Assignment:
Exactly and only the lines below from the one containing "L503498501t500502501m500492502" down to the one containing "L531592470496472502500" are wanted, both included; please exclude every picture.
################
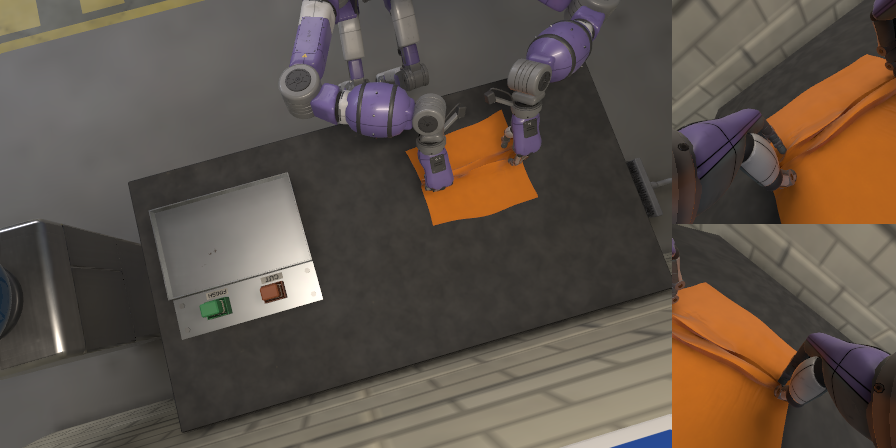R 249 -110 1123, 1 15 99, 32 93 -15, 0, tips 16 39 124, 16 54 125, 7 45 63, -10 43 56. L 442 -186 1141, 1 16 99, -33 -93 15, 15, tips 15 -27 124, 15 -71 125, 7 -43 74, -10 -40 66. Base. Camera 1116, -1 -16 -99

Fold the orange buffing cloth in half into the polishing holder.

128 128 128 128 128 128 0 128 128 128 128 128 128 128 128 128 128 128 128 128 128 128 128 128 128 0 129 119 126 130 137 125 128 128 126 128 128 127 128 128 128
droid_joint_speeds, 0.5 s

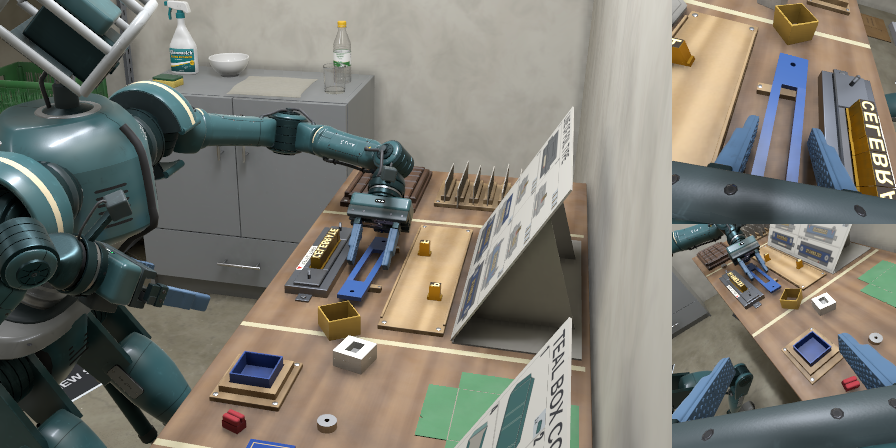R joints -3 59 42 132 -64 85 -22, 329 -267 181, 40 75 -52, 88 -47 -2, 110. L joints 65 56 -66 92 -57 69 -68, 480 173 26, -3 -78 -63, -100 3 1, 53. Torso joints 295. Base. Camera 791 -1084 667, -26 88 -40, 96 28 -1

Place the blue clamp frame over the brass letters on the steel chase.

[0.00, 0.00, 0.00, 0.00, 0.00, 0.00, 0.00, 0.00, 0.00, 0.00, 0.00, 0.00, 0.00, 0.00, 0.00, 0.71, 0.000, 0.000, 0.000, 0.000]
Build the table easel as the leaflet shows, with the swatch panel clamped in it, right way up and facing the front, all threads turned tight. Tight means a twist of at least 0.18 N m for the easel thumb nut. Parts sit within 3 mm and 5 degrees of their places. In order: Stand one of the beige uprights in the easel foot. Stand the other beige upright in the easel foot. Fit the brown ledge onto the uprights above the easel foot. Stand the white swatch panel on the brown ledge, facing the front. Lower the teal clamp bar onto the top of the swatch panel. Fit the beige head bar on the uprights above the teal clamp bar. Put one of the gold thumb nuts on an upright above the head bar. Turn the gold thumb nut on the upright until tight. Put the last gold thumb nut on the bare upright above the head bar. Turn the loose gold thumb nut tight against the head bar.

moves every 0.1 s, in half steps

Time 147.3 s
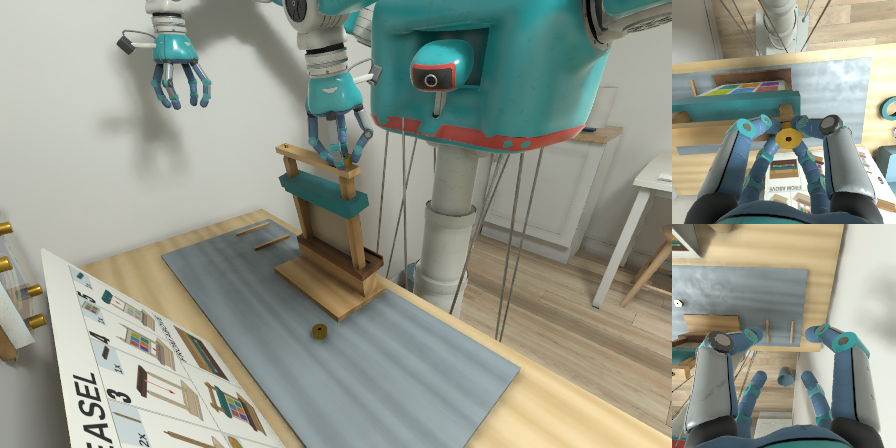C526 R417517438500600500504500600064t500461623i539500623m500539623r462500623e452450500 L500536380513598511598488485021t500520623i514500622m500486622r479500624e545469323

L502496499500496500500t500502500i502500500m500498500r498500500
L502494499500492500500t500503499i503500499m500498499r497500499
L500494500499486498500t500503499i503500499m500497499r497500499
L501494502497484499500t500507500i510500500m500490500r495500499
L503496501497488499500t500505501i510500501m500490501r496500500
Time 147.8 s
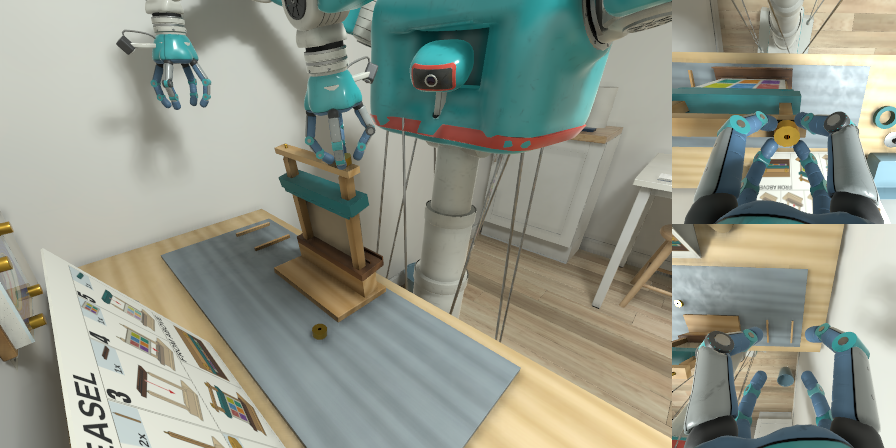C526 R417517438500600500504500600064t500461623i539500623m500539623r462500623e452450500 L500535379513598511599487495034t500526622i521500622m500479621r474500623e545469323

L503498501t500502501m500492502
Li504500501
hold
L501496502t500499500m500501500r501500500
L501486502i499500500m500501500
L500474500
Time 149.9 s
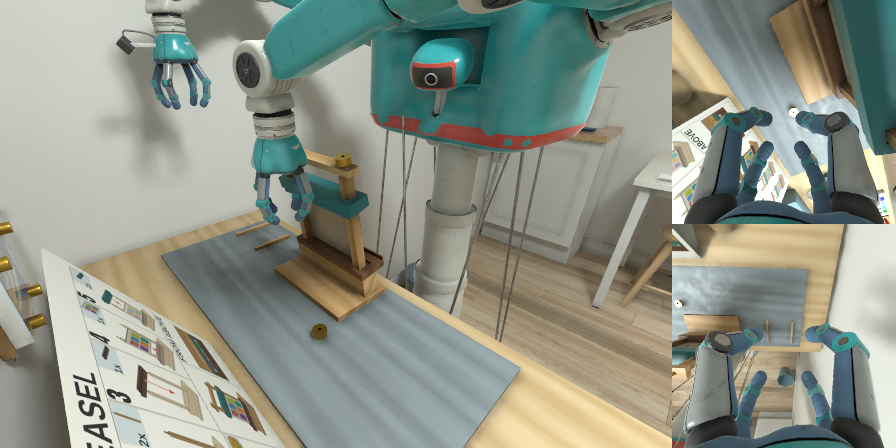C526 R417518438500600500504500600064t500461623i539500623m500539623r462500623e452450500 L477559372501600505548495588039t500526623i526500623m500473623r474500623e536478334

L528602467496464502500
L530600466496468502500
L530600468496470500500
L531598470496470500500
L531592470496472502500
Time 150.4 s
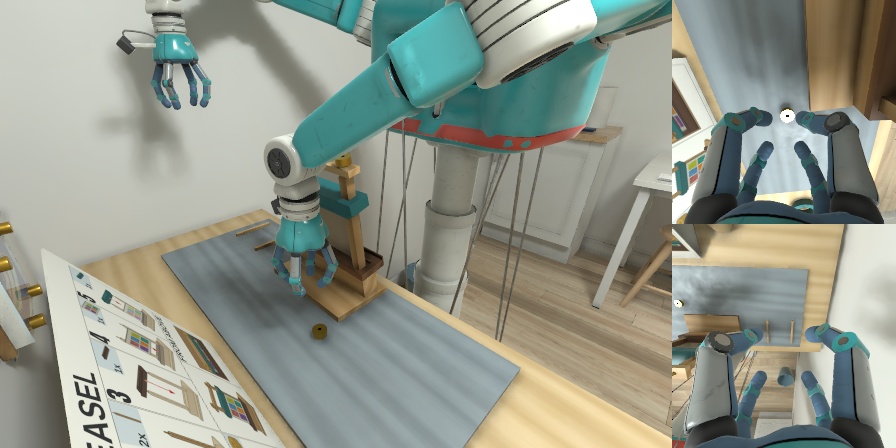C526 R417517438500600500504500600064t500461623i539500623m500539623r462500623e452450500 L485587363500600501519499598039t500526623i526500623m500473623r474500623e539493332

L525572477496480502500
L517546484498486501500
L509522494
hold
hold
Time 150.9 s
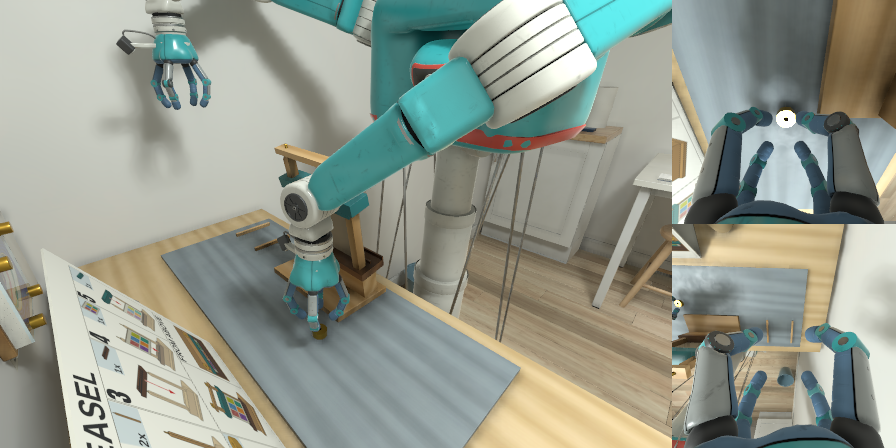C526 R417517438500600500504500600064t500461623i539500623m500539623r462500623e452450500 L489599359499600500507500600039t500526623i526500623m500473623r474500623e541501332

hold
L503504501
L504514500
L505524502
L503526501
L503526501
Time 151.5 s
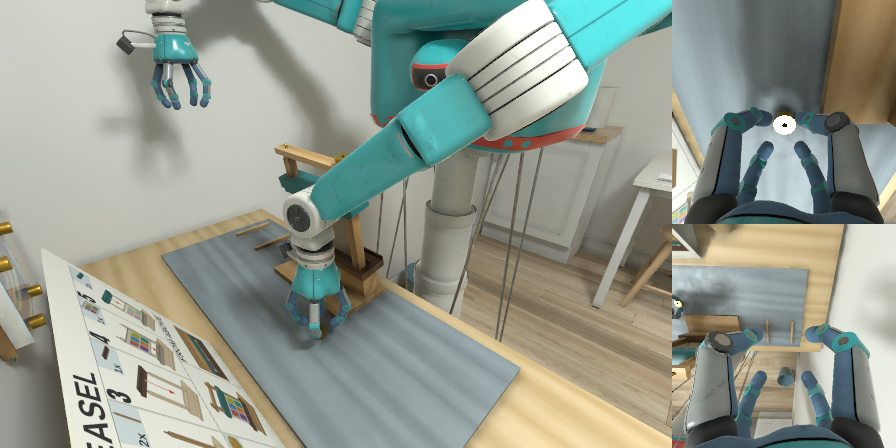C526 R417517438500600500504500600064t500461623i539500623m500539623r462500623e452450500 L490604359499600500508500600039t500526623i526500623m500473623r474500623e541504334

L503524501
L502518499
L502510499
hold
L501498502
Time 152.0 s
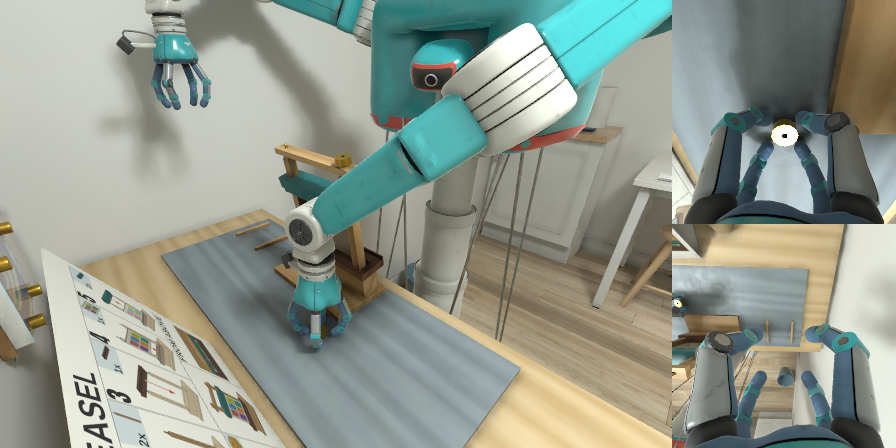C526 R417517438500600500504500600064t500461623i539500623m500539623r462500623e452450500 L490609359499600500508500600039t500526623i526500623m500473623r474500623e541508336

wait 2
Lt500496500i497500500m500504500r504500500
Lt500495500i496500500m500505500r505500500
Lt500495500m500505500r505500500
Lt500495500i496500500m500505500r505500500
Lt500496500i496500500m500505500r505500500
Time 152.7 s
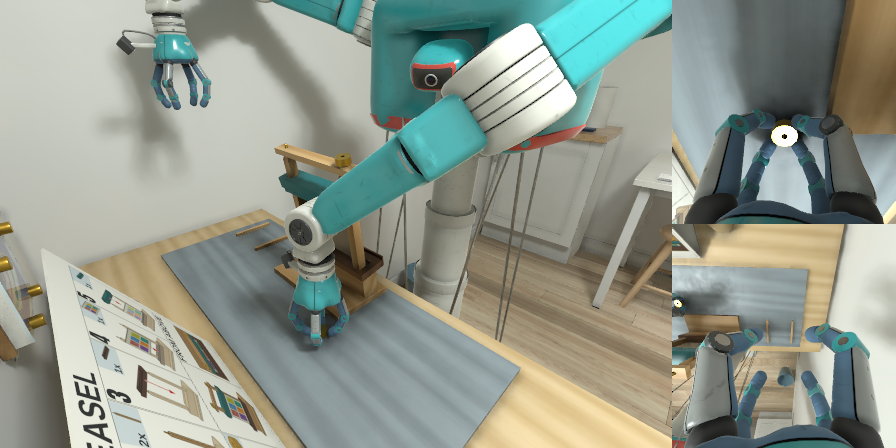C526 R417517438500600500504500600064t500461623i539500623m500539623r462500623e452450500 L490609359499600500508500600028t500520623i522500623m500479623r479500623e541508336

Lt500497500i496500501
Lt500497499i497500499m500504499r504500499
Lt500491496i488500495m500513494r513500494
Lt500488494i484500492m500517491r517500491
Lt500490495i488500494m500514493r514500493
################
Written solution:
L503498501t500502501m500492502
Li504500501
hold
L501496502t500499500m500501500r501500500
L501486502i499500500m500501500
L500474500
Time 149.9 s
C526 R417518438500600500504500600064t500461623i539500623m500539623r462500623e452450500 L477559372501600505548495588039t500526623i526500623m500473623r474500623e536478334

L528602467496464502500
L530600466496468502500
L530600468496470500500
L531598470496470500500
L531592470496472502500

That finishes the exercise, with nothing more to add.